To Succeed, Diversity Needs to Become an Asset Instead of a Liability
Diversity has always been a word fraught with challenges. On the surface having a diverse group of people sounds great, but in the business world especially, mis-managed diversity can lead to serious problems, including poor staff morale and high employee turnover.
A homogeneous collection of people –the same sex, the same age, the same professional background– sounds like the Borg from Star Trek. Sure, the Borg were effective and they didn't wast time squabbling among themselves, but they went about their assigned task with singular purpose and without question. They practiced the ultimate form of groupthink. And in the end, they were always overcome by a group of adversaries who had learned to leverage their diversity to great strategic advantage.
Many businesses and organizations have failed because they developed a homogeneous culture where leadership set high level priorities that were executed without question –even when individuals saw clear warning signs of serious problems
Today there is a much greater recognition of the value of diversity in the workplace. A typical meeting might include men, women, people of various cultural and ethnic backgrounds, Millennials, Gen Xers, Baby Boomers, representatives from all different educational and training backgrounds and from all levels of the corporate hierarchy. Out of this diversity, there is a much better chance that the big ideas will be generated, and problems will be identified and neutralized before they cause harm.
First, you've got to harness that diversity, though that's easier said than done. Different groups have different values, different schedules and different ways of doing things.
If you've ever witnessed a fifty-something project manager who's been sent to get a slipping project "back on the rails" confront a group of twenty-something software developers, inform them they are on the critical path and as such will be required to attend mandatory two hour status meetings at 9am every day, then you likely have some idea of how diversity can quickly go sideways.
When an organization fails to effectively manage diversity it not only puts its strategy execution at risk, it frequently experiences culture clashes that can lead to high employee turnover. Having to constantly seek out, hire and train new staff is expensive, impacts deadlines and deliverables and has a negative effect on employee morale. But that culture clash may be a minor pain compared to opportunity cost of failing to make the most of a diverse workforce. Who knows what great ideas might have come out of such a group, had the culture been in place to encourage them?
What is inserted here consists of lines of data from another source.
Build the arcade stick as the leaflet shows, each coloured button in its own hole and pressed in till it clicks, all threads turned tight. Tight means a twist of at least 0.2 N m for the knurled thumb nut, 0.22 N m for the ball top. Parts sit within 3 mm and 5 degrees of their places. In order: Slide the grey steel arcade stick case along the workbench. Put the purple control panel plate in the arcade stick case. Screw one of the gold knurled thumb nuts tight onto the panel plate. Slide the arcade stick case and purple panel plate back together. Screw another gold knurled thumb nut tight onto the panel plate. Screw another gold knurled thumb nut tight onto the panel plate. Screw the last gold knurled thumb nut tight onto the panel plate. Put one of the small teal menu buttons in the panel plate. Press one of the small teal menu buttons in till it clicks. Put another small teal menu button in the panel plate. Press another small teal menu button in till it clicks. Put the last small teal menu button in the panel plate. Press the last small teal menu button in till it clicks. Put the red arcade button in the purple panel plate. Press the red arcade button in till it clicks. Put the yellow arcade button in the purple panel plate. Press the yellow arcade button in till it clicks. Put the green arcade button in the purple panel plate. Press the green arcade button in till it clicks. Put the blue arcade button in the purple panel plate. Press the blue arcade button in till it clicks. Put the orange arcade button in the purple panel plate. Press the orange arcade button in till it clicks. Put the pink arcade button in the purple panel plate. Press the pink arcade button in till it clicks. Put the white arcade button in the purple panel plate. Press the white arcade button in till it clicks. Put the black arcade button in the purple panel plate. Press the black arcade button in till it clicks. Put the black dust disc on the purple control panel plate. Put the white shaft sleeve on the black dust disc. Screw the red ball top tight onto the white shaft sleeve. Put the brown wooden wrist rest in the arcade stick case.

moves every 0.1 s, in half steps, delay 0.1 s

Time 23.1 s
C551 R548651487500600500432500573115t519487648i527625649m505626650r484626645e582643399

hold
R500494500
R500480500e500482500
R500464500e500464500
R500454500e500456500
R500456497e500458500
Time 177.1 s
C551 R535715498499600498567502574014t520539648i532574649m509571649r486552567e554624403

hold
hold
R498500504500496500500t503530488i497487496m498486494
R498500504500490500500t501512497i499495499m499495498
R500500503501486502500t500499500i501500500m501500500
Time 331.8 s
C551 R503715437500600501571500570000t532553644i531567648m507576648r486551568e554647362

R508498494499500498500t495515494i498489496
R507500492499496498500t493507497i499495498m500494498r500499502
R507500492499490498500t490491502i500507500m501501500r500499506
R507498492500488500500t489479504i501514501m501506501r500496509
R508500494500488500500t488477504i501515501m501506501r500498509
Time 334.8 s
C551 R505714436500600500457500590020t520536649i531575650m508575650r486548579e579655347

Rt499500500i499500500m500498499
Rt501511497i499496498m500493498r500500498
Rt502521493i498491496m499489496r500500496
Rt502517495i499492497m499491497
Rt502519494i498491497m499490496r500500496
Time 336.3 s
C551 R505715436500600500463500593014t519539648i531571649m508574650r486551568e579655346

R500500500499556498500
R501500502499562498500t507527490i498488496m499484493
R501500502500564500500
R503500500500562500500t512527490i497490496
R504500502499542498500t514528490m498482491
The business world is littered with defunct companies that had the opportunity to leverage a diversity asset and instead watched their business implode through a series of culture clashes. The 1998 merger of Chrysler and Daimler is a textbook example of diversity as a liability. The two car companies had the brainpower, staff, factories, model range and customers to dominate the automobile market, but instead suffered a lengthy culture clash that demoralized staff, and in the end nearly fatally wounded Chrysler.
Powernoodle is designed to become the platform that enables an organization to make that leap from culture clash ground zero to unstoppably diverse.
Anonymous participation means everyone can say what's on their mind, regardless of whether it conforms to consensus and without fear of reprisal. Ideas are evaluated based on their merit, not on artificial criteria like the submitter's rank in the corporate hierarchy.
Asynchronous meeting capability means participants can contribute at a time of their own choosing, making the most of their availability and providing the opportunity to focus on the issue at hand instead of just "phoning it in." It doesn't matter if they are on the road and seldom in the office for meetings, if they work in another time zone, or if they tend to work late and show up with a coffee in each hand around lunch time. Powernoodle provides the platform for everyone to contribute, meaningfully.
The net result is that the huge diversity within an organization is harnessed, to great competitive advantage –- no more Groupthink! At the same time, the use of a virtual platform eliminates barriers to participation and encourages active involvement in the decision making process. This helps to ensure buy-in by employees and commitment to doing their part, while also reducing culture clashes.
A company that turns its diversity into an asset can become virtually unstoppable. Like the Borg, only better.